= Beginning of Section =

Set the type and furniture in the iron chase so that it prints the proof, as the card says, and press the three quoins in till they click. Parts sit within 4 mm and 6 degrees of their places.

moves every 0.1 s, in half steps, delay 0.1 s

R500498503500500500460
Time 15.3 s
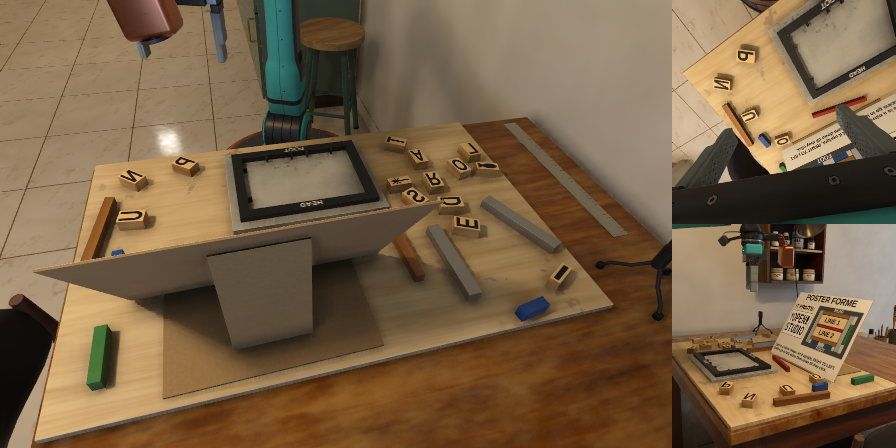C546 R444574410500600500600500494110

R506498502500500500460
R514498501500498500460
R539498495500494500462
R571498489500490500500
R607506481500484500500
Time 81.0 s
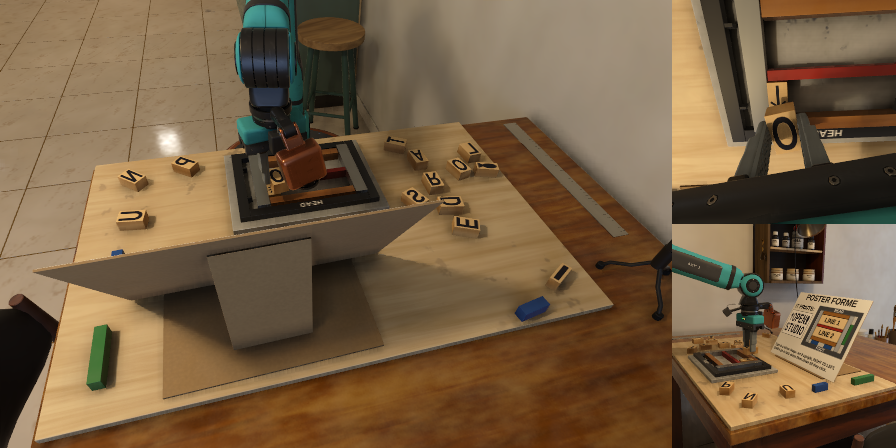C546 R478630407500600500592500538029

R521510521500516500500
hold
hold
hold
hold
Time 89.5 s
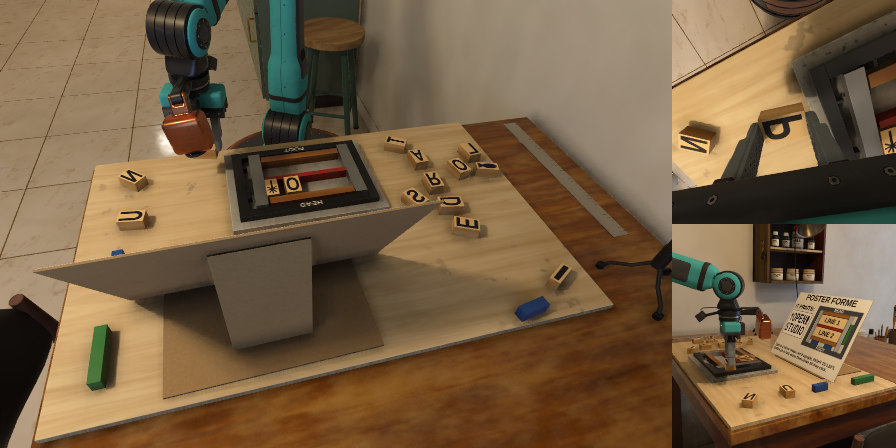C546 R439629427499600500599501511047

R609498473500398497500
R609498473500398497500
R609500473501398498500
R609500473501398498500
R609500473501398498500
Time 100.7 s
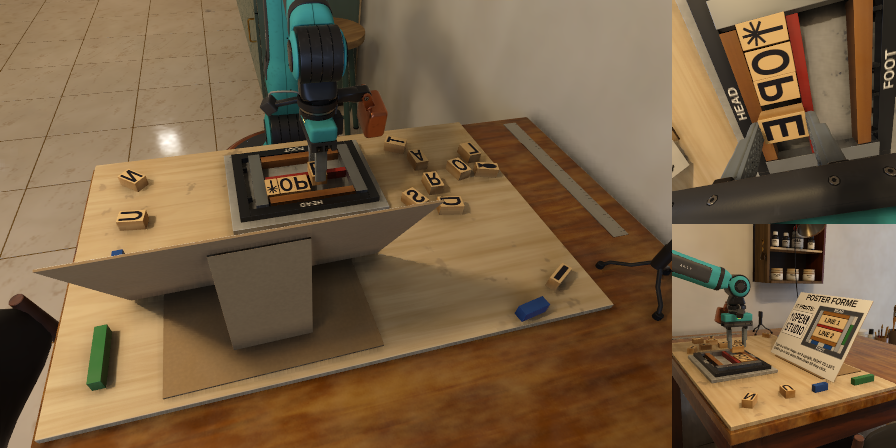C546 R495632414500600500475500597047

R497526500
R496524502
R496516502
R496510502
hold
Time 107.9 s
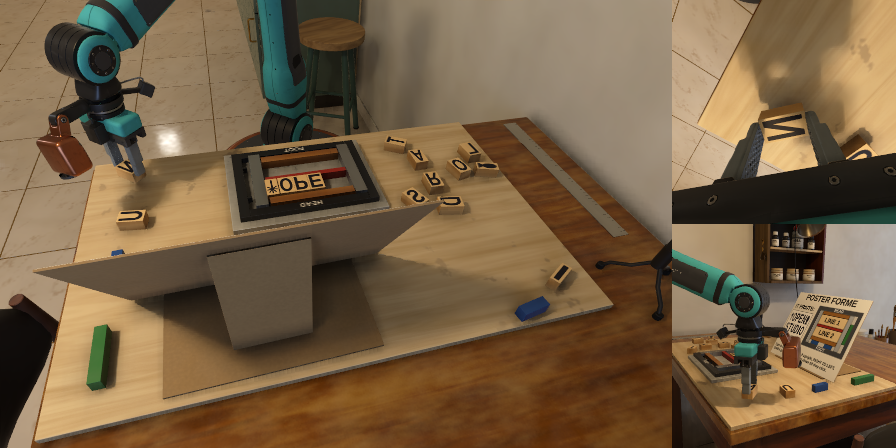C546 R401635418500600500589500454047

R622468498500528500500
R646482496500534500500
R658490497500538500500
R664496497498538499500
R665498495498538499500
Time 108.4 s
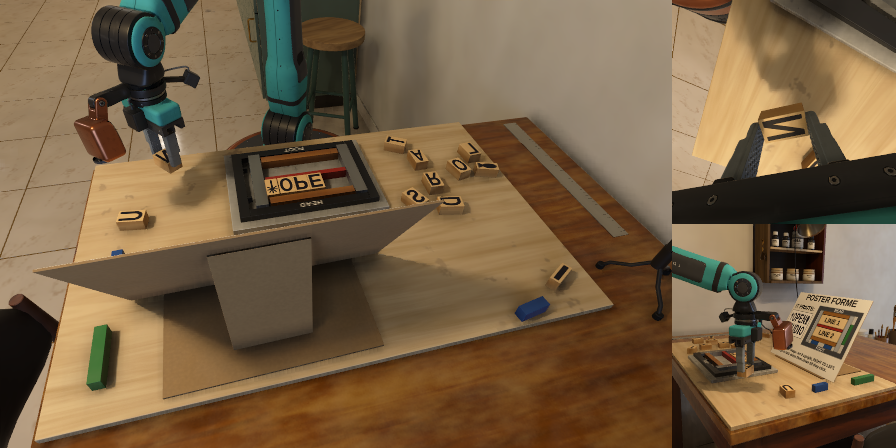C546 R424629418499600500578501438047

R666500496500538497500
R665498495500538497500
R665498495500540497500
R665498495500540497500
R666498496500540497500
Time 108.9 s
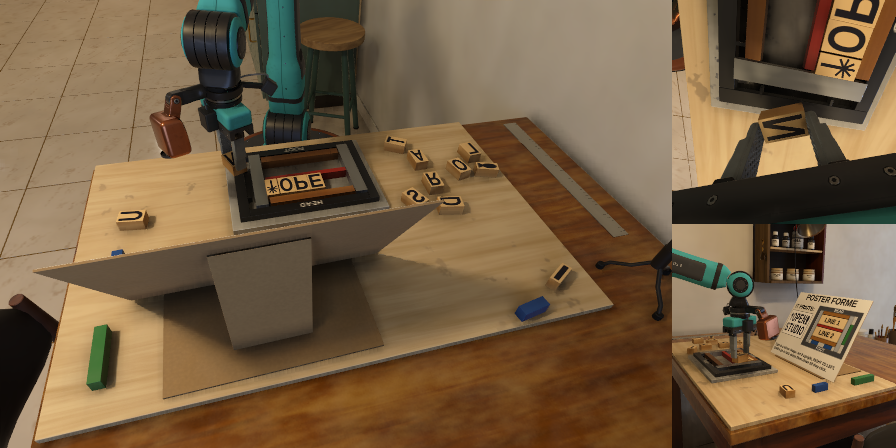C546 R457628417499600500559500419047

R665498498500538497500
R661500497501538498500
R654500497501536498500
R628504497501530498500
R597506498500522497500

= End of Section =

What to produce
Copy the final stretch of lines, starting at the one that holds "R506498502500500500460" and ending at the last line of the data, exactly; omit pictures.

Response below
R506498502500500500460
R514498501500498500460
R539498495500494500462
R571498489500490500500
R607506481500484500500
Time 81.0 s
C546 R478630407500600500592500538029

R521510521500516500500
hold
hold
hold
hold
Time 89.5 s
C546 R439629427499600500599501511047

R609498473500398497500
R609498473500398497500
R609500473501398498500
R609500473501398498500
R609500473501398498500
Time 100.7 s
C546 R495632414500600500475500597047

R497526500
R496524502
R496516502
R496510502
hold
Time 107.9 s
C546 R401635418500600500589500454047

R622468498500528500500
R646482496500534500500
R658490497500538500500
R664496497498538499500
R665498495498538499500
Time 108.4 s
C546 R424629418499600500578501438047

R666500496500538497500
R665498495500538497500
R665498495500540497500
R665498495500540497500
R666498496500540497500
Time 108.9 s
C546 R457628417499600500559500419047

R665498498500538497500
R661500497501538498500
R654500497501536498500
R628504497501530498500
R597506498500522497500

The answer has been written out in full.